Afroindígena

Keila Sankofa: ficcionalizando sobre as lacunas do passado

Keila Sankofa adota o símbolo africano Sankofa significando “volte e pegue” para explorar a construção do tempo-espaço afroindígena de Manaus, desafiando o apagamento cultural. Seu trabalho inclui performances, filmes e fotografias, destacando figuras negras importantes na história da cidade e resgatando identidades negras e indígenas.

Em Vênus de Dois Atos, a escritora Saidiya Hartman questiona: “Como a narrativa pode encarnar a vida em palavras e, ao mesmo tempo, respeitar o que não podemos conhecer?” Pode-se dizer que Alexandrina – Um relâmpago (2022), um curta-metragem que teve passagem por diversos festivais de cinema, pode exemplificar a resposta para a pergunta de Hartman. Nele, a artista utiliza seu próprio corpo para nomear a história de uma pessoa negra livre, naturalista, nascida em Tefé, interior do estado do Amazonas e que participa de uma expedição que resulta em mais de 200 retratos da população africana do Rio de Janeiro e da população negra e indígena de Manaus, no século XIX, no auge das teorias raciais, no qual a expedição se orientava. Através de texto e performance, Sankofa propõe uma recusa ao que não foi circunscrito à história de Alexandrina e propõe outra estória que comporte a dimensão de sua presença naquele território. O que ela faz, então, é estabelecer um contato direto com outra pergunta de Hartman: “Pode a beleza fornecer um antídoto à desonra, e o amor uma maneira de ‘exumar gritos enterrados’ e reanimar os mortos?”

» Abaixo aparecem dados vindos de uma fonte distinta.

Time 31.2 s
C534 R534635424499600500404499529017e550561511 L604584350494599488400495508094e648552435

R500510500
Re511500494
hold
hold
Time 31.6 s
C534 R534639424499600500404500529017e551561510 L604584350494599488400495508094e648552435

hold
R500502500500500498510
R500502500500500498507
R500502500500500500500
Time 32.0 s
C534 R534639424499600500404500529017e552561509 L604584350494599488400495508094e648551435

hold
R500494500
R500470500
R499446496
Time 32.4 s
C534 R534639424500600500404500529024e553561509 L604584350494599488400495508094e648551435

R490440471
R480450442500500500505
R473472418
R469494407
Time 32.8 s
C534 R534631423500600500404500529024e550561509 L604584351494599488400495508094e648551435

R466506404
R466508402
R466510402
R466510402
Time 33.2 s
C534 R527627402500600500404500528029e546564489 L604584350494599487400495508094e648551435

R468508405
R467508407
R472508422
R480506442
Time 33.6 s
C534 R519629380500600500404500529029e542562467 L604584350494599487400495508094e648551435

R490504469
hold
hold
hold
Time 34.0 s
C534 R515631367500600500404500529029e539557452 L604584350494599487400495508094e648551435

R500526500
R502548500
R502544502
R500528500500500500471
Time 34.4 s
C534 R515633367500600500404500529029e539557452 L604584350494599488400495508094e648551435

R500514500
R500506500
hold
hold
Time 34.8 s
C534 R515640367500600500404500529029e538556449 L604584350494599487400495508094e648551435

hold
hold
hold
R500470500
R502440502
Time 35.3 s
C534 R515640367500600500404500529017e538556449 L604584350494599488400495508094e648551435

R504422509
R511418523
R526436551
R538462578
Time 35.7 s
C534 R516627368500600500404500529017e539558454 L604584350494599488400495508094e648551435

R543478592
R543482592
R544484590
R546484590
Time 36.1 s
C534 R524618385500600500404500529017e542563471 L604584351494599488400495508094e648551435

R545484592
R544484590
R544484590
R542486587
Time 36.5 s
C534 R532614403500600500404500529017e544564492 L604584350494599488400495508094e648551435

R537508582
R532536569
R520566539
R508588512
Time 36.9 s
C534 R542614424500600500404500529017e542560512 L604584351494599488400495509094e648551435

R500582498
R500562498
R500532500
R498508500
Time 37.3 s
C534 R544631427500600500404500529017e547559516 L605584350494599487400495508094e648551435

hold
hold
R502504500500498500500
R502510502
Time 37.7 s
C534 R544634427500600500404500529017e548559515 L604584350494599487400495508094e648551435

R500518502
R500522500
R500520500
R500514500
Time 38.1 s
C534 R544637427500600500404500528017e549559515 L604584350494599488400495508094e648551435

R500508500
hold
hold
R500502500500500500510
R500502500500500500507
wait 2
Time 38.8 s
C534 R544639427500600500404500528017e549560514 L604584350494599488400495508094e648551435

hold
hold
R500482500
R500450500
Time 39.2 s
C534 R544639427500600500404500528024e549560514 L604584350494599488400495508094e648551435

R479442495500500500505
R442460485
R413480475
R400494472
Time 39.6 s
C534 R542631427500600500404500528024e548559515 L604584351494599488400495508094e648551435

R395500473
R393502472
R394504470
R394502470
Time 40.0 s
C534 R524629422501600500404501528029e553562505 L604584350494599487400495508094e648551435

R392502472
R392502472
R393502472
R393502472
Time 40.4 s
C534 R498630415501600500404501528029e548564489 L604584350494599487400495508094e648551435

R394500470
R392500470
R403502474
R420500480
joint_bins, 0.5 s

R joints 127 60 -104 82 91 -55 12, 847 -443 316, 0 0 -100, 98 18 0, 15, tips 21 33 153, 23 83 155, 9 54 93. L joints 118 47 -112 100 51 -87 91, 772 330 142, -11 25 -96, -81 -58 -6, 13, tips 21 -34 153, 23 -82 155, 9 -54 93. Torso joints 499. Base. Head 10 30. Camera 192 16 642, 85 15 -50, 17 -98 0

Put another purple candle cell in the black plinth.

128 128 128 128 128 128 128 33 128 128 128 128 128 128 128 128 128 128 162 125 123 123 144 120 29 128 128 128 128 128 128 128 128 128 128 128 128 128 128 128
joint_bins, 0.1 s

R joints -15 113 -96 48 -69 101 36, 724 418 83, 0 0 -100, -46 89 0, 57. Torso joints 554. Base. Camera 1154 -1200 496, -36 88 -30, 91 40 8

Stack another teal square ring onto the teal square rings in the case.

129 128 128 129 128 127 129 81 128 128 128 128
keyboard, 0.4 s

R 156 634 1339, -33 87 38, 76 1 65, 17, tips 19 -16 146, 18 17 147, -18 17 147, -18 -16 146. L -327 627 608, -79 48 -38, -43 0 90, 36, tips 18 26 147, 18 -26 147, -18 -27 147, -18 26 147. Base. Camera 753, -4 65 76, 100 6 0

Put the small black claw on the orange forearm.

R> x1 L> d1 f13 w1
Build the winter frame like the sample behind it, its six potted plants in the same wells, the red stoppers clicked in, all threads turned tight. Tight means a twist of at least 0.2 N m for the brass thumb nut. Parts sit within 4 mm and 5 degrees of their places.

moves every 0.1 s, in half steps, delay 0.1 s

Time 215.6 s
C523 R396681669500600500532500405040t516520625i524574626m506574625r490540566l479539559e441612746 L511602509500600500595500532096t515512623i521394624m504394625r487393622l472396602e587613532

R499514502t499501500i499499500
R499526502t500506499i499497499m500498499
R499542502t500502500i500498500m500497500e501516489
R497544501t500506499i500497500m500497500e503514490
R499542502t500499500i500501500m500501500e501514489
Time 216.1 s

Ao olhar para trás, Sankofa encontra vestígios de fragmentos sobre um país que não reconhece seu passado. E assim como o ideograma africano, ela retoma parte do que é conhecido e fabula sobre aquilo que não se pode conhecer. No início do curta-metragem, somos apresentados a alguns lampejos de quem possa ter sido Alexandrina. Keila desloca a experiência da negação e fragmentação ao utilizar seu próprio corpo-território como um caminho de reconstrução dessa história, oferecendo uma reparação da violência que é ter nome, sobrenome, rosto e a experiência vivida apagada. Nas palavras da artista: “Tudo pode ser tirado, negado, roubado. Mas o que me nutre é saber que a gente sempre volta.” Visitando o passado sem reiterar a violência. E retorna subvertendo as acepções de um mundo que impõe as suas permanências no tempo-espaço, produzindo – a partir de imagens, instalações e do próprio corpo – outras acepções de vida dialogando com a espiral do tempo.

A recriação histórica no trabalho de Keila Sankofa faz parte de um processo de deslocamento dos regimes de visibilidade que artistas negros, sobretudo na produção de imagens, têm proposto nos últimos anos, ficcionalizando sobre as lacunas do passado. Na sua obra Óculos de Okotô (2022-2024), série fotográfica e performance, que a artista nomeia como “arquefato arqueológico do agora”, Keila posiciona lentes de búzios sob um óculos com o intuito de enxergar a vida na perspectiva ancestral, conectando saberes negros diaspóricos e possibilitando uma partilha do sensível entre os mundos – naqueles em que existimos e aqueles que deixaram de existir.

Keila Sankofa estimula a percepção do encanto ao deslocar a realidade de suas produções e ainda assim, tê-la como início, meio e fim, seja nos rostos que encontra nas ruas, aqueles que não encontra nos livros de história, seja no ônibus que se torna galeria, no bem-viver da natureza. E é ela que, simbolizada no vermelho e os tons terrosos marcados em sua produção dão indícios que, para além das violências colonialistas sob um solo amefricano, há outros modos de existência onde podemos assentar.

* A historiadora Lélia González refere-se à formação histórico-cultural da América Latina considerando os saberes das populações negro-africanas e ameríndias.

Keila Sankofa é artista visual e cineasta, gestora do grupo Picolé de Massa – Da Várzea das Artes.

Kariny Martins é curadora, roteirista e pesquisadora. Autora do livro Ficção Especulativa no Cinema Negro Brasileiro (2023).